CONTROL OF VERGENCE EYE MOVEMENTS BY THE FRONTAL CORTEX

额叶皮层对眼球运动的控制

• 批准号: 6299097
• 负责人: James R Dearworth
• 金额: $ 3.24万
• 依托单位: UNIVERSITY OF ALABAMA AT BIRMINGHAM
• 依托单位国家: 美国
• 财政年份: 2000
• 资助国家: 美国
• 起止时间: 2000-12-01 至
• 项目状态: 未结题
• 来源: https://reporter.nih.gov/project-details/6299097
• 关键词: Macaca mulatta; binocular vision; eye coordination disorder; eye movements; frontal lobe /cortex; neural information processing; neurons; orientation; space perception; visual perception

Alert, rhesus monkeys will be trained to perform oculomotor tasks to clarify how neurons within the prearcuate cortex (8Ar) encode the visual characteristics of binocular stimuli that elicit vergence eye movements. Visually-guided vergence eye movements are reported to be composed of an initial transient vergence component and a later, sustained fusional component that "locks" vergence angle sufficiently for sensory fusion to occur. These components have been studied extensively in humans but not in the rhesus monkey. Initially, these components of vergence eye movements will be characterized in monkeys using the electromagnetic search coil method. Subsequently, these vergence components and the sensory stimuli eliciting them will be correlated with single-unit activity recorded from neurons within the prearcuate cortex. I. The first aim will characterize the behavior of neurons within the prearcuate cortex during the transient and sustained components of vergence. Briefly presented dichoptic images or long presentations of dissimilar images will separate transient vergence from sustained vergence. II. The second aim will look more closely at those visual characteristics encoded by neurons within the prearcuate cortex. A forced-choice paradigm will be used to determine what target characteristics (e.g. luminance, orientation, spatial frequency) affect transient vergence and neural activity. III. The final aim uses dichoptic stimuli that dissociate binocular matches based on local and global cues during transient vergence. Correlated, dynamic random-dot stereograms will test how prearcuate neurons respond to these global disparity cues. The results of this project will improve our understanding of neurological deficits associated with strabismus and of vergence dysfunction.

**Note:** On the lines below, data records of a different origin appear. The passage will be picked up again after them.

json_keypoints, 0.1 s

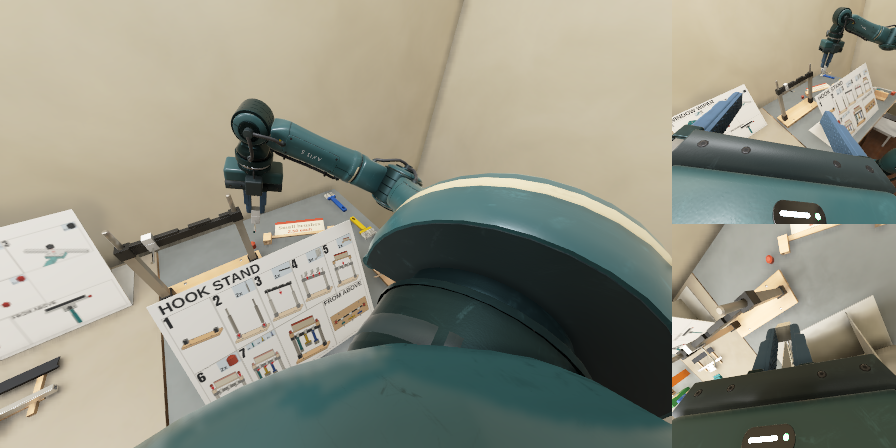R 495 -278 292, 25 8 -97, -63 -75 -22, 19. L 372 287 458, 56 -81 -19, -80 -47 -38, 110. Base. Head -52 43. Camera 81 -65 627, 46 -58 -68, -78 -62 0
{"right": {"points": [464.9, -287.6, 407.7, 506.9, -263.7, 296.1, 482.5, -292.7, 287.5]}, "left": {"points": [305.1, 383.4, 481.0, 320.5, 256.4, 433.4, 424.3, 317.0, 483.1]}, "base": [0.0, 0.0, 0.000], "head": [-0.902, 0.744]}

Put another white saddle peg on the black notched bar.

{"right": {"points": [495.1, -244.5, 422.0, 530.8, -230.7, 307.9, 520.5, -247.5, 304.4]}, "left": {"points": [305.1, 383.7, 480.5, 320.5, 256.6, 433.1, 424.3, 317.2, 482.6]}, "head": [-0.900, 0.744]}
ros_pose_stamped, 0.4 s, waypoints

警惕的恒河猴将被训练执行动眼神经任务，以阐明前弓状皮层 (8Ar) 内的神经元如何编码引起眼球聚散运动的双眼刺激的视觉特征。据报道，视觉引导的聚散眼运动由最初的瞬时聚散分量和随后的持续融合分量组成，该融合分量足以“锁定”聚散角以发生感觉融合。这些成分已在人类身上进行了广泛研究，但尚未在恒河猴身上进行过研究。最初，将使用电磁搜索线圈方法在猴子中表征这些聚散眼球运动的组成部分。随后，这些聚散成分和引起它们的感觉刺激将与从前弓状皮层内的神经元记录的单个单元活动相关。 I.第一个目标将描述前弓状皮层内神经元在短暂和持续的聚散过程中的行为。简短呈现的二分视图像或长时间呈现不同的图像将区分瞬时聚散和持续聚散。二.第二个目标将更仔细地研究由前弓状皮层内的神经元编码的视觉特征。将使用强制选择范例来确定哪些目标特征（例如亮度、方向、空间频率）影响瞬态聚散度和神经活动。三．最终目标是使用二眼刺激，在短暂的聚散期间根据局部和全局线索分离双眼匹配。相关的动态随机点立体图将测试前弓形神经元如何响应这些全局差异线索。该项目的结果将提高我们对与斜视和聚散功能障碍相关的神经缺陷的理解。